This blog post was guest authored by Nia West-Bey, senior policy analyst for youth at the Center for Law and Social Policy and a featured presenter at the upcoming Young Minds Matter: Communities Connecting for Well-being.

“Is like, everything alright with our people?” -Young Adult, 2018

Elizabeth Eckford ignores the hostile screams and stares of fellow students on her first day of school. She was one of the nine Black students whose integration into Little Rock’s Central High School was ordered by a Federal Court following legal action by NAACP.

Image credit: Will Counts, Arkansas Democrat, 1957

2019 marks 400 years since the first enslaved Africans were brought to what would become the United States. 2019 is also a year where our national conversation has struggled to reconcile the caging of young people in inhumane conditions and the separation of children from their parents on the Southwest border with our national narrative as a “nation of immigrants.” What does this historical inflection point and national crisis have to do with young minds?

Everything, it turns out.

Historical trauma refers to a complex and collective trauma experienced over time and across generations by a group of people who share an identity, affiliation, or circumstance. Cultural trauma is a related concept and occurs when members of a group feel they have been subjected to a horrendous event that leaves indelible marks on their group consciousness, forever marking their memories and changing their future identity in fundamental and irrevocable ways. Both historical and cultural trauma are lasting legacies of oppression identified by young adults in underserved communities as substantial threats to their mental health.

My colleagues and I held focus groups with young people from “small and hard to reach communities”—i.e. communities such as Native American; rural; and Asian American, Native Hawaiian, Pacific Islander (AANHPI) whose numbers are often too small in nationally representative samples to be considered reliable, or who belong to groups that are likely to be undercounted by conventional sampling methods. We wanted to learn about their perspectives on mental health.
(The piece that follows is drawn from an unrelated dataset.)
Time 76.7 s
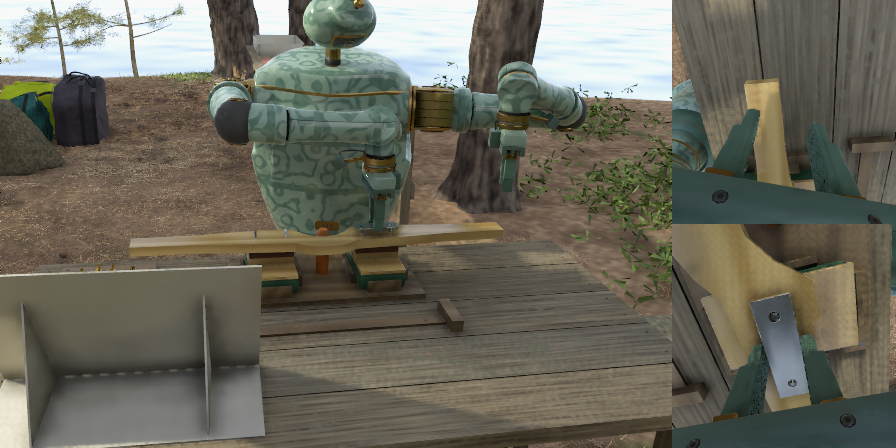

One of the key takeaways from these focus groups was that for many young people across the country, yesterday’s traumas threaten today’s mental health. Young people, particularly young people of color, spoke passionately and poignantly about how events from decades ago — acts of war in the Pacific during World War II, forced confiscation of land in the mid-20th century, centuries of injustice perpetrated against Native people — are meaningful forces in the lives of young peoples’ families and communities in the here and now. Young people described the loss of connection to their culture as having devastating consequences for their communities, forcing young adults to grapple with the meaning of culture in their lives and families. The haunting question that leads this blog post, “Is everything alright with our people?’” succinctly captures the self-doubt generated in an oppressive context where one’s culture and identity are systematically devalued by the dominant culture.

Having the language to understand these traumas is a necessary healing tool for young people. This language is particularly missing from the narratives of African-American young people, who are told to “get over” slavery and “that was a long time ago.” Rarely do we engage young people in conversations that acknowledge the historical trauma imposed by slavery, racial terror campaigns after Reconstruction, and Jim Crow segregation. How can young people today understand the full context of today’s community-level challenges including violence, poverty, police brutality, and disinvestment without the long historical arc that has brought about these conditions? What tools are we offering young people to heal from these injustices when their people were systematically stripped of their culture?

Strengthening our communities and our commitment to each other with an understanding of our unique and shared historical traumas has the potential to dismantle the structures that perpetuate trauma in our communities. Right now, as you read this blog, the government of the United States is perpetuating what will be the historical and cultural trauma of this generation, and generations 50 or 100 years from now. As we gather at Young Minds Matter to focus on community connections for well-being as a path to healing, I challenge everyone to think about how we can gift all young people with the language to understand their experiences through the lens of historical and cultural trauma. I also challenge us to think about how lessons from the past can help us to interrupt historical and cultural trauma for future generations. Finally, we must engage in serious dialogue about the role of policy changes and investments in righting the wrongs of the past to achieve healing.